Le détroit d'Ormuz, qui gère environ un cinquième du commerce mondial du pétrole et une part importante des exportations de GNL du Golfe, est devenu un point central de ces préoccupations, suscitant des craintes concernant les prix de l'énergie, les chaînes d'approvisionnement industrielles et les marchés des engrais.
“ C’est très grave ”, a déclaré Jemelkova à H2 View. “ Il s’agit vraiment de repenser notre rapport à l’énergie. ”
Le Conseil a récemment lancé un appel à l'action aux gouvernements, les exhortant à accélérer le déploiement de l'hydrogène pour soutenir la résilience énergétique et industrielle.
Elle a fait valoir que l'hydrogène peut contribuer à diversifier les importations d'énergie, à renforcer les chaînes d'approvisionnement industrielles et à réduire l'exposition aux marchés volatils des combustibles fossiles.
“ Nous comprenons tous comment l'hydrogène peut nous aider ”, a-t-elle déclaré. “ L'intérêt de l'hydrogène n'a jamais été aussi évident, mais nous devons maintenant passer à la vitesse supérieure pour concrétiser cette première avancée, tirer des enseignements de cette première phase et ouvrir ainsi un nouveau chapitre pour l'hydrogène. ”
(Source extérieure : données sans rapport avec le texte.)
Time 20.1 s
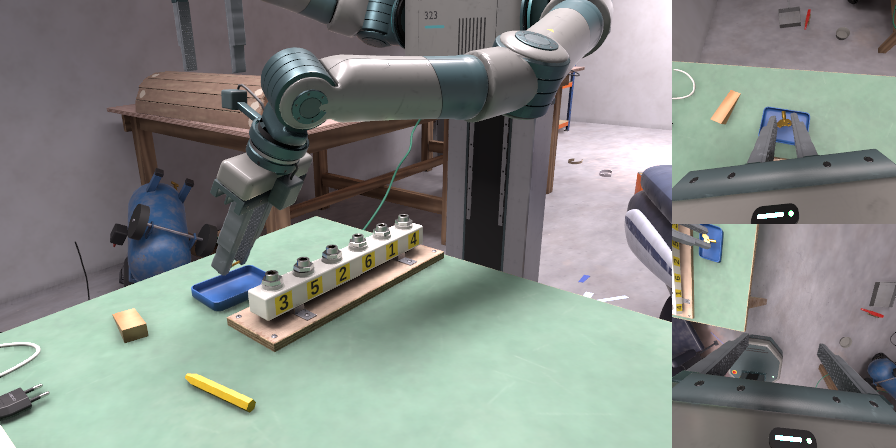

Le Conseil estime que les deux premiers mois de la crise ont coûté aux pays importateurs plus de 100 milliards de yuans et soutient qu'investir dans la diversification technologique aiderait les économies moins touchées par de tels chocs.
La livraison dépend toujours de la politique
Si Jemelkova a affirmé que l'hydrogène n'avait jamais été aussi pertinent politiquement, la situation commerciale reste bien moins claire. L'entretien a également mis en lumière la forte dépendance du secteur à l'égard de la mise en place d'un marché piloté par l'État.
Cet appel à l'action a réitéré les demandes de soutien formulées depuis longtemps en matière de création de la demande et d'investissement dans les infrastructures de production, de stockage et de transport.
Le responsable du Conseil de l'hydrogène a déclaré que si les stratégies et les politiques sont prêtes “ sur le papier ”, elles n'ont pas encore été traduites en actes.
“ Si on a l’impression de poser les mêmes questions, c’est tout simplement parce que les choses n’ont pas encore été faites ”, a-t-elle déclaré.
Des lacunes persistent dans la mise en œuvre de la réglementation sur les principaux marchés de l'hydrogène. En Europe, seuls quelques pays ont transposé les directives européennes relatives à l'hydrogène vert. En Asie, le développement des principaux appels d'offres est lent.
Jemelkova a fait valoir que les décideurs politiques doivent “ réfléchir de manière plus créative ” à la stimulation de la demande, que ce soit par le biais de mandats d'achat public ou de marchés pilotes.
“ Les pays peuvent apporter une aide concrète, et ce n’est pas par le biais de subventions ”, a-t-elle déclaré. “ Il est essentiel d’explorer ces pistes : objectifs, obligations, grands marchés, marchés publics, simplification des procédures administratives. Ces mesures peuvent être mises en œuvre dès maintenant pour relancer la production. ”
Malgré tous les discours de l'industrie sur les progrès accomplis, le défi sous-jacent reste le même : l'hydrogène dépend toujours de la capacité des gouvernements à transformer les cadres politiques longuement discutés en une demande réelle.
Ce qui a changé en 2026, ce ne sont pas les demandes de l'industrie, mais sa conviction que les gouvernements pourraient enfin être contraints d'y donner suite.